On January 27th and after almost twenty years of negotiations, XNUMX-XNUMX business days e India have signed a free agreement exchange (FTA), with the aim of introducing a trade liberalization process of goods, services, and investments for approximately two billion people. In addition to reducing tariffs, the agreement aims to modernize regulatory cooperation, simplify customs procedures, and deepen strategic ties.
Secondo atradius, the agreement will eliminate or reduce significantly lower tariffs on more than 95% of product groups, creating one of the world's largest preferential trade zones and linking two economies that together account for nearly a quarter of global GDP.
A political compromise between markets and sensitive sectors
The agreement reflects a deliberate political calculationBoth sides excluded agriculture. Europe did so to avoid the kind of backlash that paralyzed the agreement. EU-Mercosur, while India has refused to open up a sector that still employs nearly half its workforce. The agreement is expected to be signed within six months, with entry into force likely about a year later. However, the text still needs to undergo legal review, translation, and ratification, meaning real changes won't begin until 2027.
Once operationalThe agreement will eliminate or reduce tariffs on 99,3% of EU exports to India and 96,6% of Indian exports to the EU in value terms. However, if the EU immediately eliminates tariffs on 90% of Indian products, including textiles and leather, New Delhi will eliminate tariffs on 30% of European products.elimination of customs duties For sensitive products, from processed foods to luxury cars, it will be phased out gradually over ten years. Quotas remain in place for key sectors, and both sides have protected their most sensitive industries.

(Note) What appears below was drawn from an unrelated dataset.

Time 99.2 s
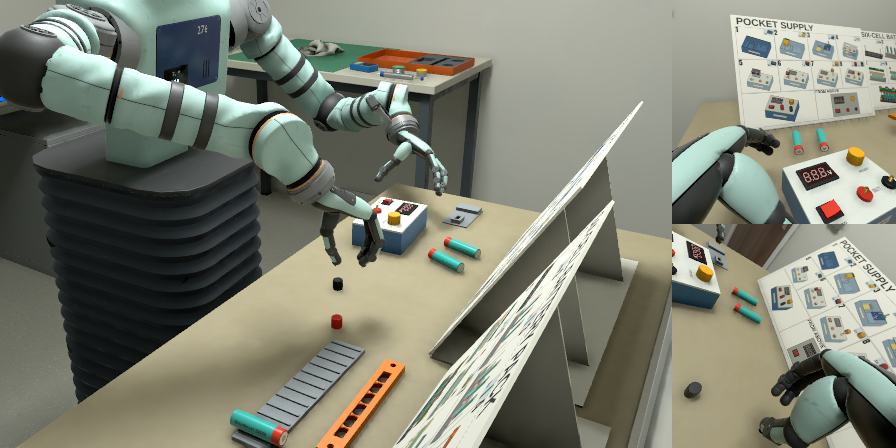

For Europe, the most obvious advantage should be the reduction of Indian tariffs on industrial products, although the transition will take a decade. European manufacturers of machinery, electronics, pharmaceuticals, and aircraft are expected to be among the biggest beneficiaries, as India is expected to reduce tariffs from 11% to 44% on a wide range of product lines, capitalizing on the opportunities of a rapidly growing market.

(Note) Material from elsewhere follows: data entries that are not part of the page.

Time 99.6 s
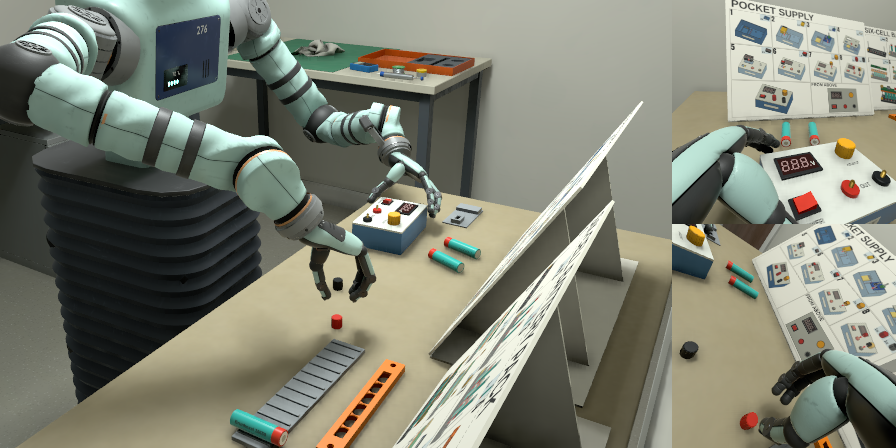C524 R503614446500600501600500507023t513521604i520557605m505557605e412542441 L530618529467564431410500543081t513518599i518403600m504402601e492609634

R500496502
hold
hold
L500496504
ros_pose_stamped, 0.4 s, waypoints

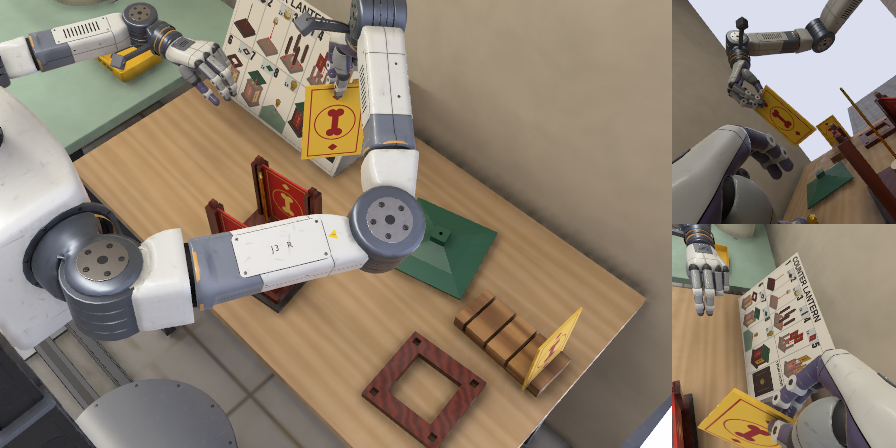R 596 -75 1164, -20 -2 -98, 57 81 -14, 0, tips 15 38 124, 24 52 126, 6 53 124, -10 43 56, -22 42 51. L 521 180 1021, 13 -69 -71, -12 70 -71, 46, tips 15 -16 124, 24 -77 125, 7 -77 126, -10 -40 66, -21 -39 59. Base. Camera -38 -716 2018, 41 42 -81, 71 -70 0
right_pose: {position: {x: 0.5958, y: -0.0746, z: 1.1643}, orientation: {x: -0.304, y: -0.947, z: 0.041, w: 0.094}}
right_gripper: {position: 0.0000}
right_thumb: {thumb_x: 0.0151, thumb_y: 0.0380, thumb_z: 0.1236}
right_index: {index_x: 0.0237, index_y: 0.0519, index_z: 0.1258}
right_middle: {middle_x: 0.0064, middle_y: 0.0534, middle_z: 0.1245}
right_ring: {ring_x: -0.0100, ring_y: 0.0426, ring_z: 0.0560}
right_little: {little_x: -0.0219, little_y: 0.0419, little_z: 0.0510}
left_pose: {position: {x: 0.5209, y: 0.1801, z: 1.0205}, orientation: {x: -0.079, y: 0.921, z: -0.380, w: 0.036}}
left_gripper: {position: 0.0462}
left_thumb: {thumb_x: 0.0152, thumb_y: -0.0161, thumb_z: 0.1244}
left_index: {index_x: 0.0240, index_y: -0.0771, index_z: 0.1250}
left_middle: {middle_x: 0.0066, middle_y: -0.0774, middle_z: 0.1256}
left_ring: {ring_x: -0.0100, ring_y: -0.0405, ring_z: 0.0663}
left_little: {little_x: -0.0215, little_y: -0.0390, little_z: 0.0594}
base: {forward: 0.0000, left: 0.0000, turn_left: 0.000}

The sectors that will benefit most from the agreement
For its part, theIndia she secured a preferential access for labor-intensive sectors, many of which will enter the EU duty-free from the outset. The free trade agreement opens 144 EU services subsectors to Indian companies: the elimination of customs duties follows competitors such as Bangladesh, Pakistan, and Vietnam, which already enjoy preferential access to the European market. India would thus gain immediate relief for goods hit by US tariffs, broader access for its IT and business services companies, and a more flexible visa regime for professionals and students.
Textiles and clothing, a driver of Indian exports, will see EU tariffs drop to zero, with reductions of up to 12%. This should boost shipments of yarn, ready-made garments, and home textiles. Tariffs on leather and footwear, currently 17%, will disappear completely once the agreement comes into force.
Should the following come true analysts' forecasts, I am for India the most significant gains, expected approximately five years after implementation. However, the implementation of the EU-India corridor will be closely linked to the payment methods for invoices. Recent trends show that while digital payments and automation are currently improving the speed of invoice settlement, payment discipline and manual processes continue to slow down cash flow and strain New Delhi's working capital.